Eu conheci Clóvis Zanetti em Paris, na casa de uma amiga comum, a jornalista brasileira radicada na capital francesa Sonia de Barros. Eu fui a Paris naquele novembro de 2005 rapidamente por motivos profissionais. Sonia fez um delicioso jantar para me receber em seu apartamento perto da Maison de Radio France numa noite gelada. Me recebeu com champanhe e sua simpatia carioca e seus requintes franceses. E para completar a noite deliciosa que me proporcionava, convidou seu amigo Clóvis para nos fazer companhia e conversarmos sobre literatura. O ponto em comum entre nós três.
A empatia foi imediata e passamos horas conversando sobre os mais variados assuntos – como Sonia gosta de fazer – além de livros. Na saída, Clóvis me deu uma carona até o hotel onde eu estava hospedado, não sem antes andarmos pelas ruas em volta do apartamento de Sonia a procura de seu carro. Quando estávamos quase desistindo e tentando pegar um táxi – e quem conhece Paris sabe que isso não é das tarefas mais fáceis – encontramos o carro de Clóvis estacionado exatamente no mesmo lugar em que ele o havia deixado horas antes.
 No percurso do 16e Arrondissement até a Rue de Castiglione, Clóvis me falou sobre seu livro e conversamos sobre os problemas de edição de novos autores no Brasil. Nos despedimos em frente ao meu hotel e ele ficou de me enviar os originais por e-mail na semana seguinte, como realmente o fez.
Ao ler os 19 contos de Sopa, Consomê, Minestrone vi que tinha diante de mim os originais de uma obra cheia de informações fascinantes sobre uma época, ou melhor, sobre várias épocas, e, principalmente, sobre a questão da própria existência humana.
Em seus contos, quase crônicas, Clóvis consegue levar o leitor a uma viagem pelos mais diversos cenários internacionais. Não como um guia de turismo, já que não se atém à simples descrição de cidades como Paris, Nova York, Chicago, Pompéia – esta num supreendente exercício de science ficton – ou Vézelay, Rio de Janeiro e São Paulo. A narrativa de Clóvis está centrada nas pessoas que vivem nessas cidades. Que podem estar em qualquer uma delas – como ele mesmo – sendo cidadãos de um mundo globalizado em que as raízes se encontram nas redações escolares feitas em colégios da infância, não nos centros em que escolheram viver. Nestas cidades, seus personagens interagem e mostram suas fraquezas e virutdes, sua maneira de viver e sobreviver num mundo que se transforma diariamente.

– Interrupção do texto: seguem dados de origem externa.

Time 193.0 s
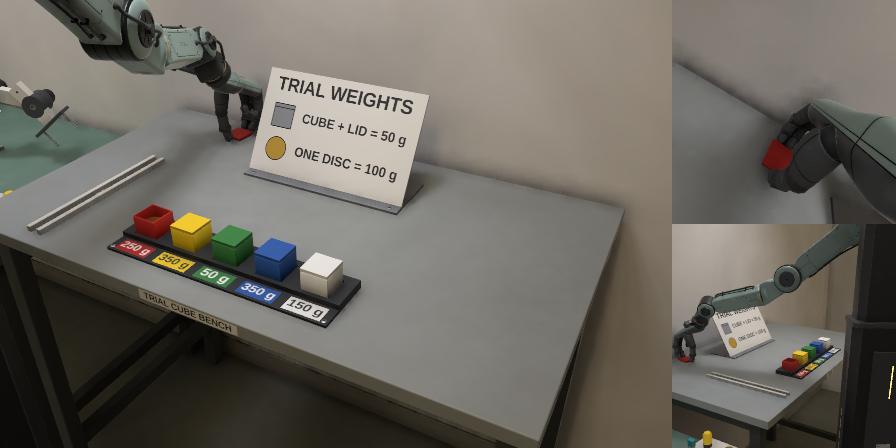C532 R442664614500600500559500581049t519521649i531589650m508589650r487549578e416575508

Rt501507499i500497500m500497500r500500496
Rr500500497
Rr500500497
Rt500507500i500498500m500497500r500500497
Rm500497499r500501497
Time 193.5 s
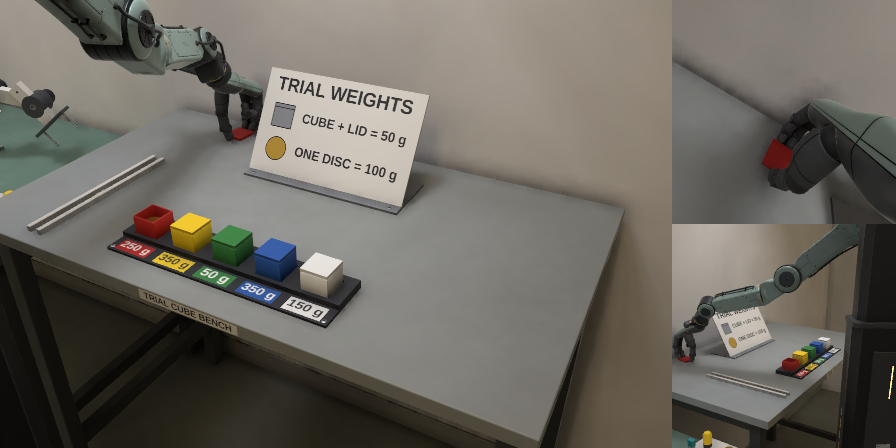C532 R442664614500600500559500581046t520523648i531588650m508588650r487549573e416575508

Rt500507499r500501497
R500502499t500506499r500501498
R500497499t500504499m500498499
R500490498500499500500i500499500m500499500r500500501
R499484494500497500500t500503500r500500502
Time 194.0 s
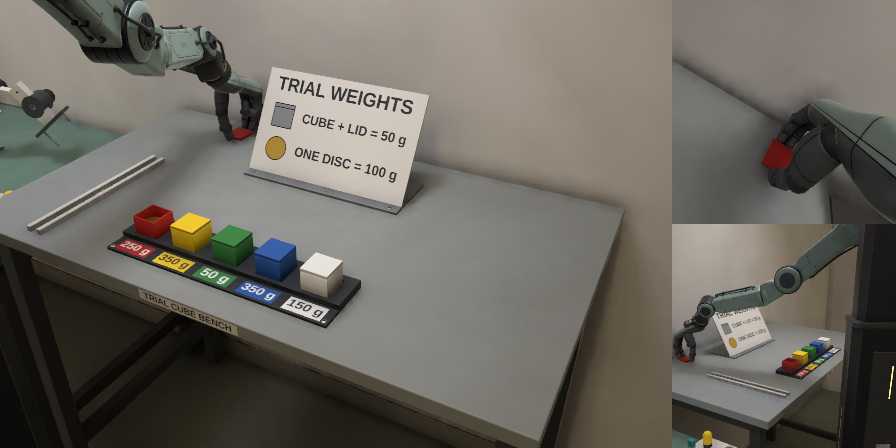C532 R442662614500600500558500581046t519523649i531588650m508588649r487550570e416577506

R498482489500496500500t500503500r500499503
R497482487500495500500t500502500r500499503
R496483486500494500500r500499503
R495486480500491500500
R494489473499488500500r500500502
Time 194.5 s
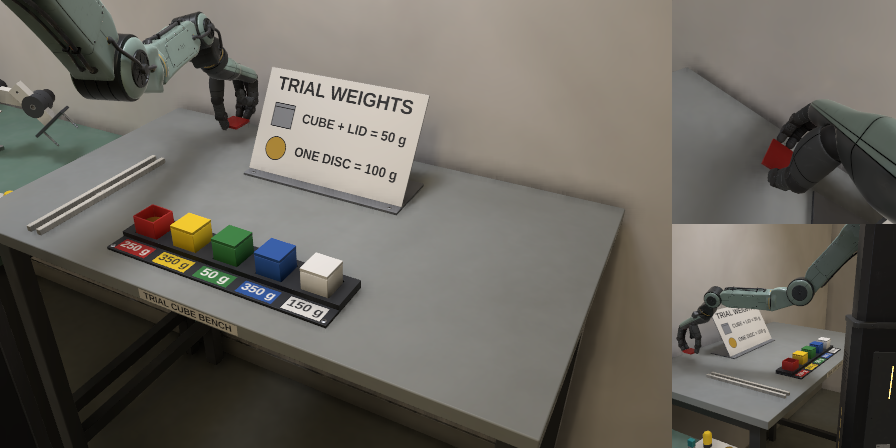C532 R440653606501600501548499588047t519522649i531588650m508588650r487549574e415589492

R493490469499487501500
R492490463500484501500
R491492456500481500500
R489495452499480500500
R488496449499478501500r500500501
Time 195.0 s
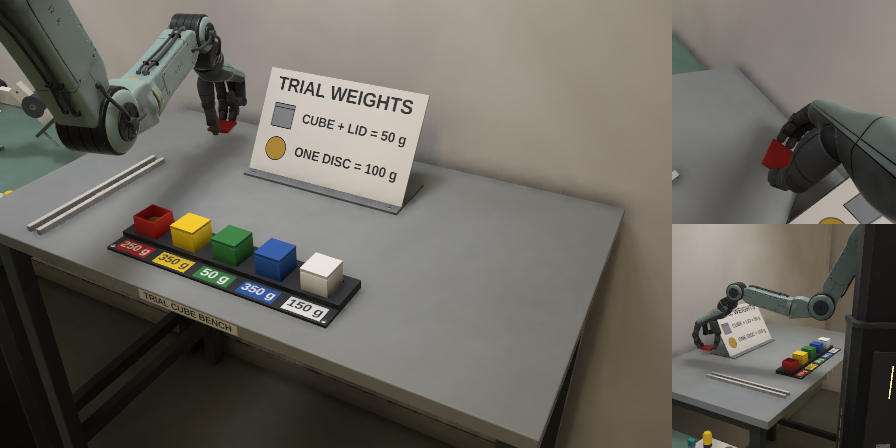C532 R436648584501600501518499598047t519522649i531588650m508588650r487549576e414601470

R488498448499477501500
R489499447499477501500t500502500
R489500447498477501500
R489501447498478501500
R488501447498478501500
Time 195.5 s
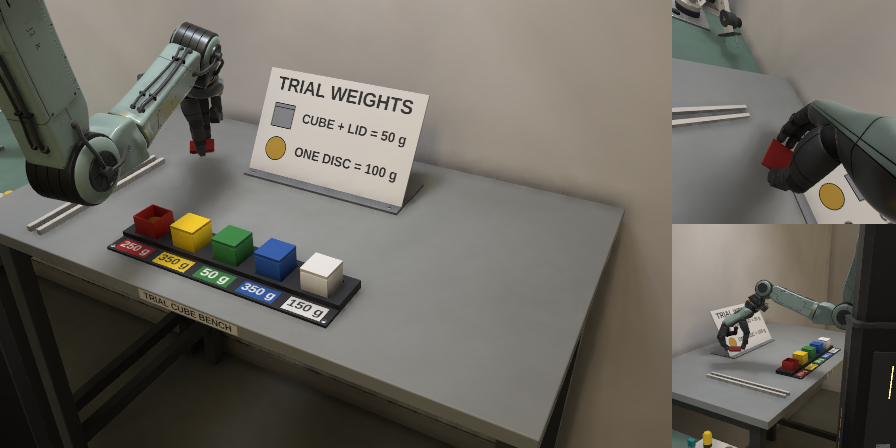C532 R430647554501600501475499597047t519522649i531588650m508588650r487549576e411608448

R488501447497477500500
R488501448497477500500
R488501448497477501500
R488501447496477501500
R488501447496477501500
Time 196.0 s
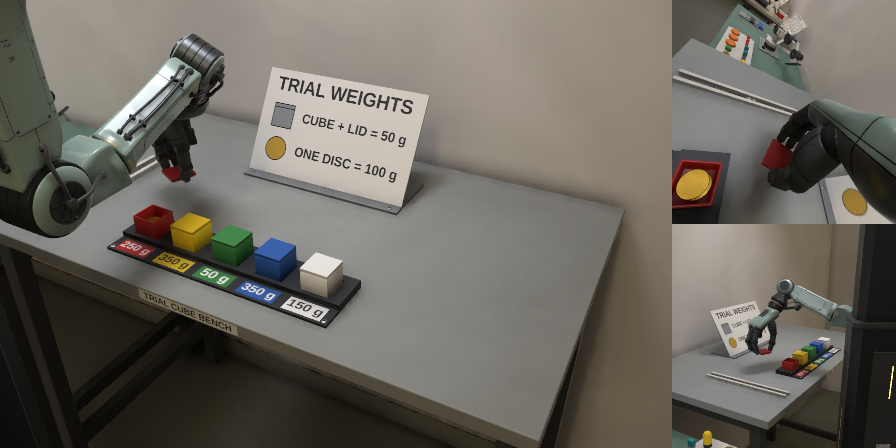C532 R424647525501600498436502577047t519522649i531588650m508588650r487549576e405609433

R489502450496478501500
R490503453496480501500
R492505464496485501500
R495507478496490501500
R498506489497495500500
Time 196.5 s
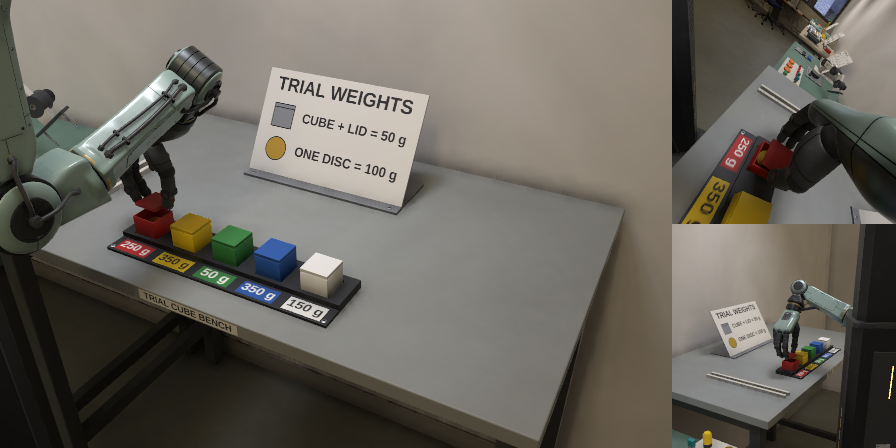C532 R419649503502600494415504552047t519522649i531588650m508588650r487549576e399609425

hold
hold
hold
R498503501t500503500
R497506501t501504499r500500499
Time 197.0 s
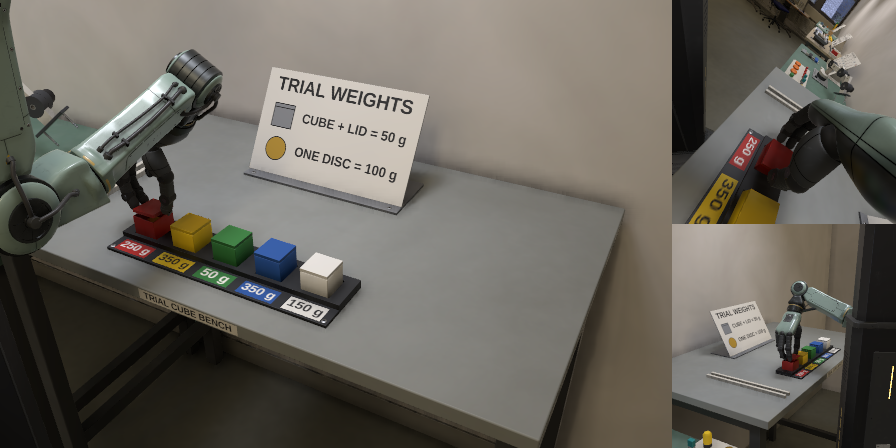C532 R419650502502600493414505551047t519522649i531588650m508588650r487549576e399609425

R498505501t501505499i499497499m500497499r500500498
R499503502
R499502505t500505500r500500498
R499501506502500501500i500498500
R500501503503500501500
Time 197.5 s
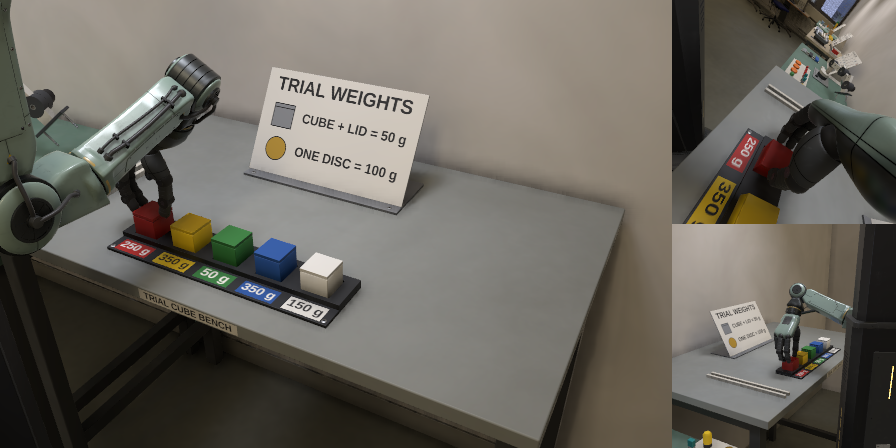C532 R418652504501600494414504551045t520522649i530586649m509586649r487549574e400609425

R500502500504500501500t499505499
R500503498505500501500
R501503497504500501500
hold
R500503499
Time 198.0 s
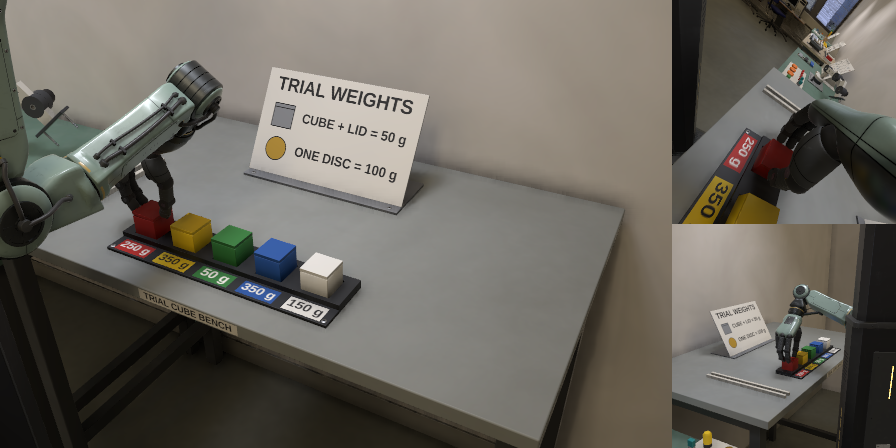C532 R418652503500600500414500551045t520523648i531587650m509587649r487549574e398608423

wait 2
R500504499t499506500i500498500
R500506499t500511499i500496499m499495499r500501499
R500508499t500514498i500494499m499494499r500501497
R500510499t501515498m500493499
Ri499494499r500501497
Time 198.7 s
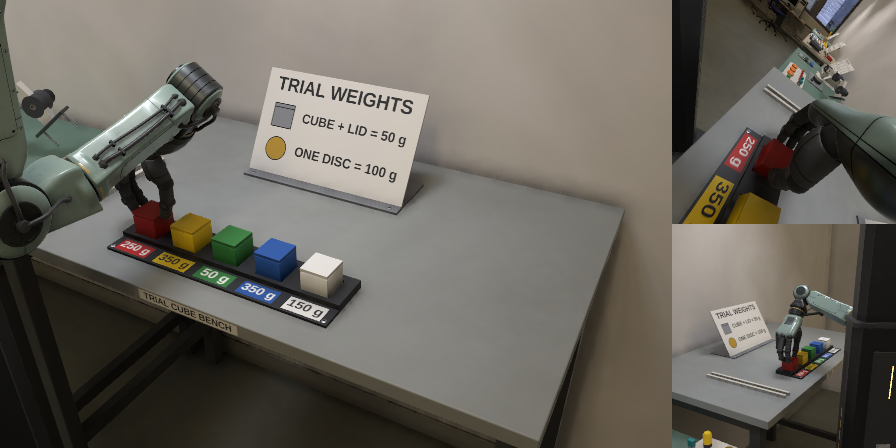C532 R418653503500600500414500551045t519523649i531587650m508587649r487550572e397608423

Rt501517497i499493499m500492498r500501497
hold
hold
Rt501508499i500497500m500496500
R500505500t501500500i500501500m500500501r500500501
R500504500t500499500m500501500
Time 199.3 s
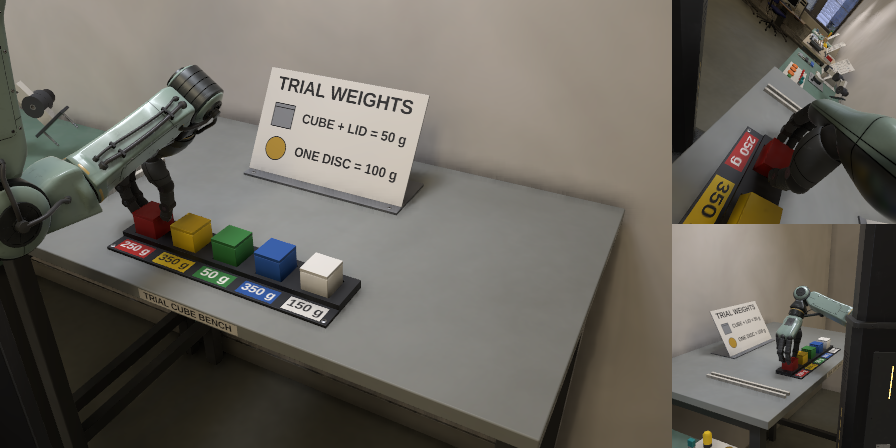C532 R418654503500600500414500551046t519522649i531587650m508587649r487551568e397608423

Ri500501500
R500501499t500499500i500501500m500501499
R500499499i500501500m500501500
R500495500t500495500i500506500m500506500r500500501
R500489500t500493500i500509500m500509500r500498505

Mas o que mais impessiona nos contos de Clóvis é seu olhar sobre a modernidade, sobre as relações humanas, sobre uma legião de homens e mulheres que se jogaram no mundo atrás de diferentes ideais e encontraram até mesmo em pequenas situações, objetos, fotos, numa chuva que cai sobre Paris ou na erupção do Vesúvio, a dramaticidade e/ou a comicidade de momentos que poderiam passar desapercebidos para um observador menos atento, o que não é o caso de Clóvis. Uma conversa sobre sopas serve de pretexto para retratar a vida de brasileiros em Paris. Lembranças de senhoras senis são pano de fundo para discutir a morte. E a presença de Jeanne Moreau lhe dá a oportunidade de discorrer sobre o aterrorizante início da epidemia da Aids de uma forma comovente, sem deixar cair na pieguice sentimentalóide, mas usando o humor de seu personagem que agoniza para fazer um dos retratos mais impressionantes e fiéis que já fizeram sobre a doença nos anos 80.
Ler os contos/crônicas deste primeiro livro de Clóvis Zanetti é um prazer e uma aula sobre as relações humanas. Do primeiro ao último. De um só fôlego.